In 1947 students were coming to me and saying, ‘I go down to the Civic Center and they have fights going on. The boxers take a Judo guy and just sock ‘em and that’s it, and the wrestlers just knock ‘em over. Why should I take judo?’ 

When I heard this I went to see a friend of mine, Henry Stone. He was the director of physical education at the University of California Berkeley and that carried a lot of prestige. He said judo is a martial art not a sport and as long as there’s no governing body over judo, you can’t stop these guys from putting on all these expositions. The way you make judo a sport is you have to talk with the Amateur Athletic Union, which is the governing body for US sports, and if they recognize you as a sport, then you can do something about it. 

So we started a weight class system of 130 pounds, 150 pounds and 180 pounds and a heavy weight. It’s been changed since then. They said “Judo is a martial art, its not supposed to be a sport with weight classes.” So I said, “Look if you want everybody to practice Judo you’ve have to do this.” In 1953 it officially became an AAU sport and the first AAU National Judo Championship was held at SJS. You really feel proud that you’ve accomplished something that people felt that you couldn’t do because changing to the weight system was almost impossible. 

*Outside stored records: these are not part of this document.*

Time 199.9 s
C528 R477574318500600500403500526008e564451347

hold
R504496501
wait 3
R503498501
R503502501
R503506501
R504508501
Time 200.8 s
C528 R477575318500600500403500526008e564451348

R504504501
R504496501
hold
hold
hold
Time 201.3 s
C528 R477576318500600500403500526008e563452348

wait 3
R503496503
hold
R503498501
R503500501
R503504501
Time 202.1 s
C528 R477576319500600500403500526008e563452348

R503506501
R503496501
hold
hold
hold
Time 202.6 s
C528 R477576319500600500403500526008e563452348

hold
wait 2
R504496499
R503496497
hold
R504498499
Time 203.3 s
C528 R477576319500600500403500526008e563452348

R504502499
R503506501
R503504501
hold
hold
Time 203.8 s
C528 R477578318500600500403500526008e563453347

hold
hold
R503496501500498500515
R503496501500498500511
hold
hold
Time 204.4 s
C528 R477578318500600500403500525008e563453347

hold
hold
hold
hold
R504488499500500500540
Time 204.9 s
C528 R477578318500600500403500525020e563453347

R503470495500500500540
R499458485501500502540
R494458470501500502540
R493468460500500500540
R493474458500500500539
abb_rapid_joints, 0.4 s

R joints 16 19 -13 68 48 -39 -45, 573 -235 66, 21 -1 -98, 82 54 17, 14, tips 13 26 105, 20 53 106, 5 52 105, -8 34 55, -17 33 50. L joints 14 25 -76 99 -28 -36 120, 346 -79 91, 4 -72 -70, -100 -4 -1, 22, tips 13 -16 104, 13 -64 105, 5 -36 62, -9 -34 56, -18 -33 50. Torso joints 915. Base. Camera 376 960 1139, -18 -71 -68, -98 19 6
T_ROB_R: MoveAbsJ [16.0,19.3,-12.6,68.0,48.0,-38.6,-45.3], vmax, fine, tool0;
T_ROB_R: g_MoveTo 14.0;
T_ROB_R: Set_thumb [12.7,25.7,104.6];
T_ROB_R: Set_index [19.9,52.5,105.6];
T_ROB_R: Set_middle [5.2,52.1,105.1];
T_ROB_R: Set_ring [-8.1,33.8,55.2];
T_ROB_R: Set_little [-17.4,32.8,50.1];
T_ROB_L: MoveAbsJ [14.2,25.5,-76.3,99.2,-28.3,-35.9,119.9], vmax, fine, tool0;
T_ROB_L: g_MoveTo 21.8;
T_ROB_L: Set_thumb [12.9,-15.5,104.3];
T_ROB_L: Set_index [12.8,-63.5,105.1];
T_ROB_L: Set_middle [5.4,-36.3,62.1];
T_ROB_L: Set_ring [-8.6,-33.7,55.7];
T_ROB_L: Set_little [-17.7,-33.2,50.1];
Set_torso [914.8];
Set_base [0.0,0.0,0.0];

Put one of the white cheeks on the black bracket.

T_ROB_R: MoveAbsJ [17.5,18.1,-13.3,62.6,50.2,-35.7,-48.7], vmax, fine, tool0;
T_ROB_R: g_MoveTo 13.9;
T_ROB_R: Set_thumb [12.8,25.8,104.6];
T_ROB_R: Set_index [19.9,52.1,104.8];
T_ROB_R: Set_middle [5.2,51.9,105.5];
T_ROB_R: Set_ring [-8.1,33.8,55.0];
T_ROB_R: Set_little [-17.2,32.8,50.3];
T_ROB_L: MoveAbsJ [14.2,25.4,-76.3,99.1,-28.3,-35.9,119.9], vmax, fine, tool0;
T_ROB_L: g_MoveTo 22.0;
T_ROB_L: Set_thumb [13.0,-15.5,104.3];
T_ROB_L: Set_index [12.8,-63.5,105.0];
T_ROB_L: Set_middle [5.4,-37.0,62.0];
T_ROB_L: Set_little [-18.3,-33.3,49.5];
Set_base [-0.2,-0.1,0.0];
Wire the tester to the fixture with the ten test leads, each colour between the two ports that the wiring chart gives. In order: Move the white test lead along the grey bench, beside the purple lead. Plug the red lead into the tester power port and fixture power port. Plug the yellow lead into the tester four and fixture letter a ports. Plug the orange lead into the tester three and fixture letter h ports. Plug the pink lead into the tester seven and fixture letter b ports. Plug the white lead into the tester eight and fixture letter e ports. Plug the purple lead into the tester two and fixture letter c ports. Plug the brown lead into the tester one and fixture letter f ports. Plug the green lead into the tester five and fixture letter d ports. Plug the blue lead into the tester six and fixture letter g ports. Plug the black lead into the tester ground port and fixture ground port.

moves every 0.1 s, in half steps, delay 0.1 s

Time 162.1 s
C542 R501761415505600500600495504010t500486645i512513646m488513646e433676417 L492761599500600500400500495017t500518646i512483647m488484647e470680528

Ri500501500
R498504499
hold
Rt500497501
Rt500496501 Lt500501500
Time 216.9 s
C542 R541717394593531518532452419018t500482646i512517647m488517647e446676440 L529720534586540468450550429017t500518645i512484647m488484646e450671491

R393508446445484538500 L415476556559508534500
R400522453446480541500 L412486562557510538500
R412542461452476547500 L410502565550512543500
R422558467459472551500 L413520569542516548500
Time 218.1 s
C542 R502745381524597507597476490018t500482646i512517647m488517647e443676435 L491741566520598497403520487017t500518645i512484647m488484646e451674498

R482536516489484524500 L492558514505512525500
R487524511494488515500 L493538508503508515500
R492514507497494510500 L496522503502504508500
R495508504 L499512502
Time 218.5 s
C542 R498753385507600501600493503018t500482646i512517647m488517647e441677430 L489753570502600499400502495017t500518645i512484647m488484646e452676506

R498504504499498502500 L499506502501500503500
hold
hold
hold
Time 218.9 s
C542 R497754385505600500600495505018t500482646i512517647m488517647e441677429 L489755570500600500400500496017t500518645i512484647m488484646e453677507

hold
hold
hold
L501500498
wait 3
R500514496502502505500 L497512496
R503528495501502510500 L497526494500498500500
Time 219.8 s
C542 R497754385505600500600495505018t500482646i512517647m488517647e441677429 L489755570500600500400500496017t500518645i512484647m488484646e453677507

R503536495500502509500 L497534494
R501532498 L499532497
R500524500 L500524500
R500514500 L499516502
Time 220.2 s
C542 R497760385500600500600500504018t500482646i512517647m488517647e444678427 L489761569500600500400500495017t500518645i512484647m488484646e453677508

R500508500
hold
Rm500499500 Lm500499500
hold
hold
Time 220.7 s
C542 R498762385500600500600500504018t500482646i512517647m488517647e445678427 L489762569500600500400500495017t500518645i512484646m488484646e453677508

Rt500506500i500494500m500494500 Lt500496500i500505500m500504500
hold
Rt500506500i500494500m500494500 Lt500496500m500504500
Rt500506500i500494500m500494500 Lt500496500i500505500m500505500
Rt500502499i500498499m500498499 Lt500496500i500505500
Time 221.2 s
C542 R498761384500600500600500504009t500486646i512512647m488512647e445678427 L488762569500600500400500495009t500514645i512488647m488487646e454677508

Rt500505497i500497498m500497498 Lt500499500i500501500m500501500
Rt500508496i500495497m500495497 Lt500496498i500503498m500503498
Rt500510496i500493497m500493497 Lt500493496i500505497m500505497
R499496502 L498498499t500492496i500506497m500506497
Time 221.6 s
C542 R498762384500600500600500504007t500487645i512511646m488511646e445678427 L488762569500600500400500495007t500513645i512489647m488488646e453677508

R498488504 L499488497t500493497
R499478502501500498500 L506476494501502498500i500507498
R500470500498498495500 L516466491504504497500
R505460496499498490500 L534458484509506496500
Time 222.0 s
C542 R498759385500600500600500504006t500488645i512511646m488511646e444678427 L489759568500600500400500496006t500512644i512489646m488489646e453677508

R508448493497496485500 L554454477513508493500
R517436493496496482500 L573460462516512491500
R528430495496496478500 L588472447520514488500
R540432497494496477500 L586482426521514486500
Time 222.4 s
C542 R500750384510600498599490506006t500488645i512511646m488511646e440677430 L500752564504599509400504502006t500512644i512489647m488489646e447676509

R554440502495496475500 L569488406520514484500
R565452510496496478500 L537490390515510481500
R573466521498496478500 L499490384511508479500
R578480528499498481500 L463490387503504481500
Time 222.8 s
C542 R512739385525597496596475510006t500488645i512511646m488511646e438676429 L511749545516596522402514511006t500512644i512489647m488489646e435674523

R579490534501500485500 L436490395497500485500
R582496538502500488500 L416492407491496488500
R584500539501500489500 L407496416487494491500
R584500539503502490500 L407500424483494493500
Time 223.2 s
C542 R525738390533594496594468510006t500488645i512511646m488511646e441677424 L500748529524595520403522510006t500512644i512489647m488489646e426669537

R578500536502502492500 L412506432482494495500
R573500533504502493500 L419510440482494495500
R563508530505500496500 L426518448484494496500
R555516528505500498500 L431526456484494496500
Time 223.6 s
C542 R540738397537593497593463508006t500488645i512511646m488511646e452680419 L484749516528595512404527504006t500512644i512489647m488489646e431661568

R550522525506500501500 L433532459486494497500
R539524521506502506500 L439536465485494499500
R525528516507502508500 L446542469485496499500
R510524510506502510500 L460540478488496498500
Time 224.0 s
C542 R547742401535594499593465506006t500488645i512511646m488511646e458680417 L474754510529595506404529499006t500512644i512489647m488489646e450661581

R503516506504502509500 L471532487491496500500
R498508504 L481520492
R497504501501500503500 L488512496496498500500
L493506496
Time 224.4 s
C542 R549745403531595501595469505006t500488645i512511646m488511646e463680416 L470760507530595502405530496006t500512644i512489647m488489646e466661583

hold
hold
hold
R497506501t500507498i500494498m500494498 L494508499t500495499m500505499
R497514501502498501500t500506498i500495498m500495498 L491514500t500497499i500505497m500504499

When we started there were only about 60 countries that were practicing Judo. Today it’s being practiced all over the world. I think one of the reasons it became an AAU and an Olympic sport was because of the weight system. Everyone thinks Japan spread it, but Japan was against the weight system. We really were the ones who pushed it. 

What was it like here for Japanese Americans after the war?

I couldn’t find a job when I graduated in 1947 because I didn’t look the part of a college graduate. Somehow they thought that being a Japanese I wouldn’t be able to do the job or there was still a lot of hatred here. I’d apply for a job and they’d say “we just filled that position’ or they’d say “we don’t hire Japanese,” and of course having spent four years in the service I was just furious. 

But I had good friends too. Sam Della Maggiore [who later became a Santa Cara County Supervisor] was SJS’s wrestling coach. He went to a friend at O’Connor Hospital who helped me get my first job as a medical lab technician on the late night shift. I moved from O’Connor to Doctors Hospital then to San Jose Hospital. 

While I was at San Jose Hospital I decided to go further and the only way to get higher level lab work was to have a higher certificate so I took public health tests and I became a Public Health Lab Tech. Then an opportunity arose to buy my own laboratory. That’s how I got started. 

Why did you find investors, form the San Jose Nihomachi Corp., and build the Miraido Village Apartments?

Japantown was really run down. It was just an area that you would not want to go live in. If anyone wanted to hide, that was a good place to hide [Laughs.] 

In 1990 I visited Japantown one evening and I told the friends I was with, “Look at this. It’s 6 o’clock and this place is dead. No one wants to come down here because it’s dirty, there are homeless people living in the old factories and warehouses, and there’s graffiti all over.” So I told a few of my friends, “Why don’t we pull our resources together and see if we can clean this place up.” 

At first, we didn’t get the city involved because it wasn’t something the city was interested in. The city at that time was only interested in downtown development. But eventually we convinced the right political people to have a clean and safe community. I made a couple of trips with mayors Tom McEnery and Susan Hammer to Asia, and pointed out to them how they had retail underneath and living quarters upstairs, and said this is what we need in Japantown. They agreed, but getting it done was the hard part. 

Now it has nice condos and apartments, it’s very clean, safe, and people enjoy living there. This makes it a real community that you could be proud of.